A strange lift

                          A strange lift

There is a strange lift.The lift can stop can at every floor as you want, and there is a number Ki(0 <= Ki <= N) on every floor.The lift have just two buttons: up and down.When you at floor i,if you press the button “UP” , you will go up Ki floor,i.e,you will go to the i+Ki th floor,as the same, if you press the button “DOWN” , you will go down Ki floor,i.e,you will go to the i-Ki th floor. Of course, the lift can’t go up high than N,and can’t go down lower than 1. For example, there is a buliding with 5 floors, and k1 = 3, k2 = 3,k3 = 1,k4 = 2, k5 = 5.Begining from the 1 st floor,you can press the button “UP”, and you’ll go up to the 4 th floor,and if you press the button “DOWN”, the lift can’t do it, because it can’t go down to the -2 th floor,as you know ,the -2 th floor isn’t exist.
Here comes the problem: when you are on floor A,and you want to go to floor B,how many times at least he has to press the button “UP” or “DOWN”?
Input
The input consists of several test cases.,Each test case contains two lines.
The first line contains three integers N ,A,B( 1 <= N,A,B <= 200) which describe above,The second line consist N integers k1,k2,….kn.
A single 0 indicate the end of the input.
Output
For each case of the input output a interger, the least times you have to press the button when you on floor A,and you want to go to floor B.If you can’t reach floor B,printf “-1”.
Sample Input
5 1 5
3 3 1 2 5
0
Sample Output
3

题目大意：乘坐电梯，给定电梯层数N和起始层数A,B，在每一层给定一个数字a[i]，该数字表示可以在该层上升或下降a[i]层，问最少按几次可以到达目标层？若不能到达输出-1.

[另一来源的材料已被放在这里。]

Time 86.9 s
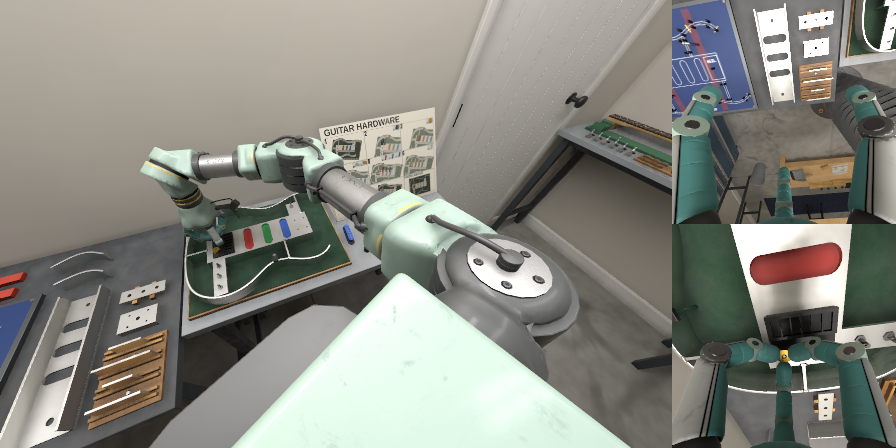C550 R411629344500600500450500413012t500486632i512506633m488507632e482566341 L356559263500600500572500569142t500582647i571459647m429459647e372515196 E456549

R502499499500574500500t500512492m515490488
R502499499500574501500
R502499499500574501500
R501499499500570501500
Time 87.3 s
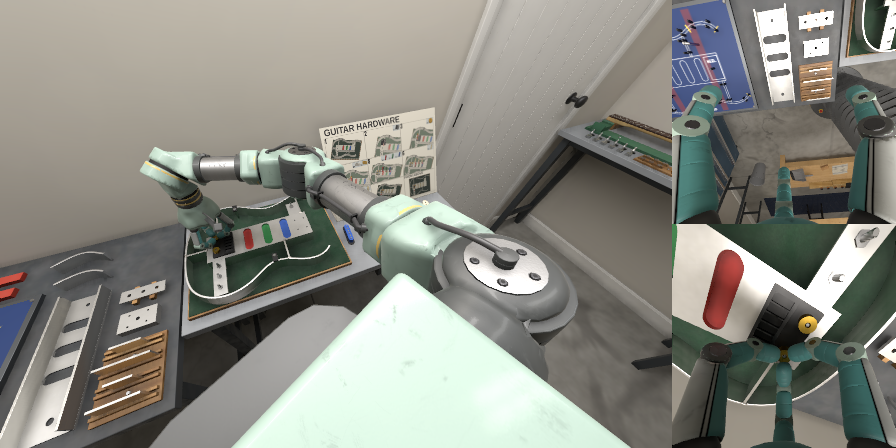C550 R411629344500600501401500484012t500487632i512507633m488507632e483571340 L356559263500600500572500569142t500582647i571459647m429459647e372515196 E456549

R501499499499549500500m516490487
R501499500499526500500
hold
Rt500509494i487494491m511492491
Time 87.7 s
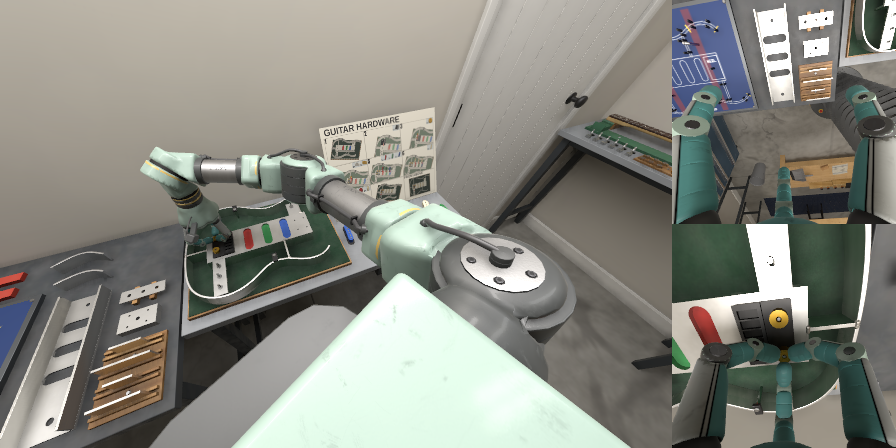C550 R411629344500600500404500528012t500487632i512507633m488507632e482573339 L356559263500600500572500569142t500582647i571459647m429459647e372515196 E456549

思路：把每一层看做一个点，即可抽象成一个图，就成了求单元最短路问题，Dijkstra即可解决。

code：

#include<iostream>
#include<cstdio>
#include<cstring>
#include<algorithm>
using namespace std;
const int INF = 1<<30;

int N,A,B;
int map[205][205];
int a[205];
int dis[205],f[205];

void dijkstra(int A,int B)
{
    int min,k;
    memset(f,0,sizeof(f));
    for(int i=1;i<=N;i++)
        dis[i] = map[A][i];
    f[A] = 1;
    dis[A] = 0;
    for(int i=2;i<=N;i++)
    {
        min = INF;
        for(int j=1;j<=N;j++)
         if(!f[j] && min > dis[j])
         {
            k = j;
            min = dis[j];
         }
        if(min == INF) break;
        f[k] = 1;
        for(int j=1;j<=N;j++)
         if(dis[j] > dis[k] + map[k][j] && !f[j])
           dis[j] = dis[k] + map[k][j];
    }
}

int main()
{
    while(~scanf("%d",&N) && N)
    {
        scanf("%d%d",&A,&B);
        for(int i=1;i<=N;i++)
          for(int j=1;j<=N;j++)
            map[i][j] = INF;
        for(int i=1;i<=N;i++)
        {
            scanf("%d",&a[i]);
            if(i+a[i] <= N) map[i][i+a[i]] = 1;
            if(i-a[i] >= 0) map[i][i-a[i]] = 1;
        }
        dijkstra(A,B);
        if(dis[B] != INF) printf("%d\n",dis[B]);
        else printf("-1\n");
    }
    return 0;
}